O LIVRE, face às recentes críticas ao seu Plano de Emergência para a Habitação, esclarece que estas medidas não afastam investimento, como alguns alegam. “O verdadeiro problema são os preços da habitação incomportáveis, que expulsam residentes, dificultam a vida de famílias, jovens, trabalhadores, pensionistas, reformados e violam o direito constitucional à habitação e perante às acusações recentes à nossa proposta do Plano de Emergência para a Habitação no Funchal, a candidatura do LIVRE considera fundamental esclarecer os objectivos desta iniciativa e apresentar soluções concretas para a crise habitacional que a cidade enfrenta”, refere um comunicado.
De acordo com o partido, o Funchal vive hoje uma situação crítica: os preços da habitação sobem muito acima dos rendimentos locais, ameaçando expulsar residentes, dificultando a vida de famílias, jovens e trabalhadores, e colocando em causa o direito constitucional à habitação.
“Este problema não é inevitável; resulta de um modelo urbano e económico que transforma casas em ativos de especulação, em vez de espaços para viver. Por isso apresentamos a nossa proposta completa”.

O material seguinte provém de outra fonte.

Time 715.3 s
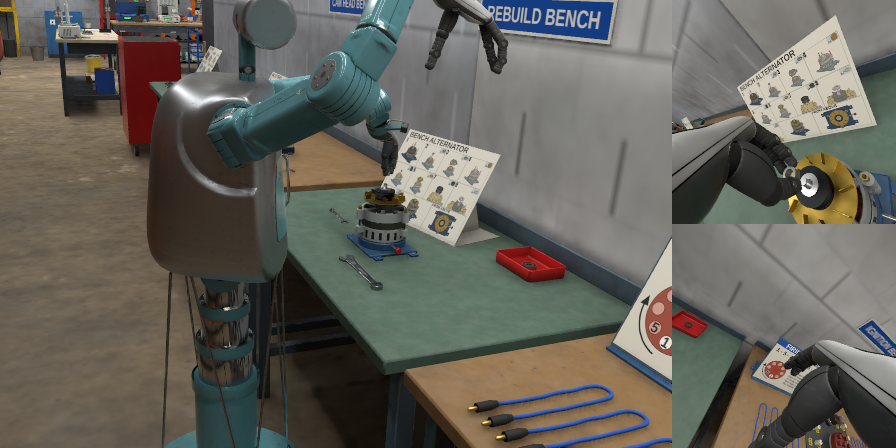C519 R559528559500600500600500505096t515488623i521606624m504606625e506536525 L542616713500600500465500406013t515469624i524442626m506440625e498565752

“Estas soluções são concretas e equilibradas, baseadas em justiça social e proteção dos residentes le assenta em princípios simples e justos baseados no programa eleitoral do LIVRE. Habitação centrada no reforço do parque público, na regulação do mercado e na proteção dos mais vulneráveis.
-Restringir novas licenças para o Alojamento Local,
-Reformular o cálculo do IMI para reduzir a carga fiscal sobre habitação compatibilizando-as com os rendimentos médios das famílias.
-Benefícios fiscais para famílias e jovens adquirirem habitação própria permanente.
-Fundo de Emergência Habitacional para apoiar quem corre risco de perder a casa com parte da receita da taxa municipal turística, de forma a dar uma resposta em tempo real.
-Habitação pública e acessível: 15% de habitação pública e 20% de rendas acessíveis em novos empreendimentos com o benefício de isenção do pagamento do IMI a partir dos 2 anos e máximo até 5 anos)
-Incentivos a promotores que desenvolvam habitação social, sustentável e eficiente, privilegiando materiais ecológicos e design adaptado ao clima local.
-Destinação de parte da receita da Taxa Municipal Turística para contribuir a habitação assistida e acessível para idosos, garantindo dignidade e mobilidade na terceira idade.
“O Funchal não pode ser apenas um espaço para investir.O Funchal deve ser, acima de tudo, o que sempre foi uma cidade para os funchalenses continuarem a viver. A nossa prioridade é garantir que todos os que vivem, trabalham e sonham nesta cidade tenham acesso a uma habitação digna e acessível. Com o Plano de Emergência para a Habitação, queremos proteger famílias, jovens e idosos, equilibrando o mercado e colocando o desenvolvimento económico ao serviço das pessoas e do bem comum”, defende Marta Sofia, candidata do LIVRE à Câmara Municipal e à Assembleia Municipal do Funchal.
O LIVRE reafirma que esta proposta não é hostil aos investidores: pelo contrário, coloca o desenvolvimento económico ao serviço das pessoas e do bem comum. A habitação deve ser um direito fundamental, não um objeto de especulação. O futuro do Funchal depende de um PDM equilibrado e responsável, que proteja a identidade da cidade, promova qualidade de vida e inclua habitação acessível e espaços verdes em cada novo empreendimento, porque a habitação é um direito fundamental (…)”.